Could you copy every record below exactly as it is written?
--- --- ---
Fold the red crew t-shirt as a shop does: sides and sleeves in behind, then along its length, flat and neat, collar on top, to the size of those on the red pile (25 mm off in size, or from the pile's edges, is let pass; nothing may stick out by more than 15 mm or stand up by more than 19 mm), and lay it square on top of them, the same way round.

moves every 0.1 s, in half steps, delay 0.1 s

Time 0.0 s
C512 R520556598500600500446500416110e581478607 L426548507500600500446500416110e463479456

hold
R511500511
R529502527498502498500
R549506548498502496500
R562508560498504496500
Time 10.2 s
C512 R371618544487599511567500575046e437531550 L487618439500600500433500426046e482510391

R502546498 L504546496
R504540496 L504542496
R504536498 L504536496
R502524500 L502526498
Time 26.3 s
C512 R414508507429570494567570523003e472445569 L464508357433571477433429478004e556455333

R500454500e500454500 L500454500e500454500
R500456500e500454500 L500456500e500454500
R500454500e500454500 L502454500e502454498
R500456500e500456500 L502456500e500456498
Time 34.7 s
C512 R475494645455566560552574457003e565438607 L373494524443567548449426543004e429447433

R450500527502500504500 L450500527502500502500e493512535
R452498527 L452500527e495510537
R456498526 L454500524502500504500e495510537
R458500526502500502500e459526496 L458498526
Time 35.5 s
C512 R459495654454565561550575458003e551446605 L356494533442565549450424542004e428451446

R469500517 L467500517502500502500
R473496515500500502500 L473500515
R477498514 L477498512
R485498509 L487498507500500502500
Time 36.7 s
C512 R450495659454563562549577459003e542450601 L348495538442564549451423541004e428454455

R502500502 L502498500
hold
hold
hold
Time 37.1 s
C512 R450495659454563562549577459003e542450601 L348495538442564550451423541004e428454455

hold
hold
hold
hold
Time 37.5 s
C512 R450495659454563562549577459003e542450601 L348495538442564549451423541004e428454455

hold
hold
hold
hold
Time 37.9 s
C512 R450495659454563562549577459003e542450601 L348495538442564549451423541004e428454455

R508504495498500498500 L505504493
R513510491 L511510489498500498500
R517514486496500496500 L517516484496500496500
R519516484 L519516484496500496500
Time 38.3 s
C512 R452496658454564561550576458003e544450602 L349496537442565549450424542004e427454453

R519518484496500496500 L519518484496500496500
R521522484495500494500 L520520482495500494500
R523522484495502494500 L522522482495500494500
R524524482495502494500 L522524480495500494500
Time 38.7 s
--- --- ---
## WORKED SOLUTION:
Fold the red crew t-shirt as a shop does: sides and sleeves in behind, then along its length, flat and neat, collar on top, to the size of those on the red pile (25 mm off in size, or from the pile's edges, is let pass; nothing may stick out by more than 15 mm or stand up by more than 19 mm), and lay it square on top of them, the same way round.

moves every 0.1 s, in half steps, delay 0.1 s

Time 0.0 s
C512 R520556598500600500446500416110e581478607 L426548507500600500446500416110e463479456

hold
R511500511
R529502527498502498500
R549506548498502496500
R562508560498504496500
Time 10.2 s
C512 R371618544487599511567500575046e437531550 L487618439500600500433500426046e482510391

R502546498 L504546496
R504540496 L504542496
R504536498 L504536496
R502524500 L502526498
Time 26.3 s
C512 R414508507429570494567570523003e472445569 L464508357433571477433429478004e556455333

R500454500e500454500 L500454500e500454500
R500456500e500454500 L500456500e500454500
R500454500e500454500 L502454500e502454498
R500456500e500456500 L502456500e500456498
Time 34.7 s
C512 R475494645455566560552574457003e565438607 L373494524443567548449426543004e429447433

R450500527502500504500 L450500527502500502500e493512535
R452498527 L452500527e495510537
R456498526 L454500524502500504500e495510537
R458500526502500502500e459526496 L458498526
Time 35.5 s
C512 R459495654454565561550575458003e551446605 L356494533442565549450424542004e428451446

R469500517 L467500517502500502500
R473496515500500502500 L473500515
R477498514 L477498512
R485498509 L487498507500500502500
Time 36.7 s
C512 R450495659454563562549577459003e542450601 L348495538442564549451423541004e428454455

R502500502 L502498500
hold
hold
hold
Time 37.1 s
C512 R450495659454563562549577459003e542450601 L348495538442564550451423541004e428454455

hold
hold
hold
hold
Time 37.5 s
C512 R450495659454563562549577459003e542450601 L348495538442564549451423541004e428454455

hold
hold
hold
hold
Time 37.9 s
C512 R450495659454563562549577459003e542450601 L348495538442564549451423541004e428454455

R508504495498500498500 L505504493
R513510491 L511510489498500498500
R517514486496500496500 L517516484496500496500
R519516484 L519516484496500496500
Time 38.3 s
C512 R452496658454564561550576458003e544450602 L349496537442565549450424542004e427454453

R519518484496500496500 L519518484496500496500
R521522484495500494500 L520520482495500494500
R523522484495502494500 L522522482495500494500
R524524482495502494500 L522524480495500494500
Time 38.7 s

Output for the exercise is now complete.